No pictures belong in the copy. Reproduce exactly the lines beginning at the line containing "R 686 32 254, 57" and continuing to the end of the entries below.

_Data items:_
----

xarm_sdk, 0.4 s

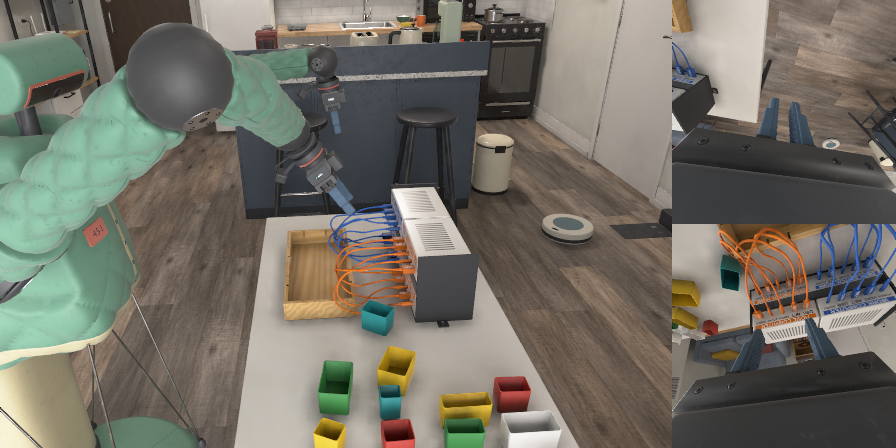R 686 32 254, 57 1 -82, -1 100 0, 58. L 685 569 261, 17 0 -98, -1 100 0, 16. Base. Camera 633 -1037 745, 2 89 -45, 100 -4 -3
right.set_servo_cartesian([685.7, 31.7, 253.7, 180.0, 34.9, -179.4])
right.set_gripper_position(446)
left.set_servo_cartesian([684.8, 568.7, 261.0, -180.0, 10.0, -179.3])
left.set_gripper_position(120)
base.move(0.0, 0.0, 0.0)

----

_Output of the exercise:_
R 686 32 254, 57 1 -82, -1 100 0, 58. L 685 569 261, 17 0 -98, -1 100 0, 16. Base. Camera 633 -1037 745, 2 89 -45, 100 -4 -3
right.set_servo_cartesian([685.7, 31.7, 253.7, 180.0, 34.9, -179.4])
right.set_gripper_position(446)
left.set_servo_cartesian([684.8, 568.7, 261.0, -180.0, 10.0, -179.3])
left.set_gripper_position(120)
base.move(0.0, 0.0, 0.0)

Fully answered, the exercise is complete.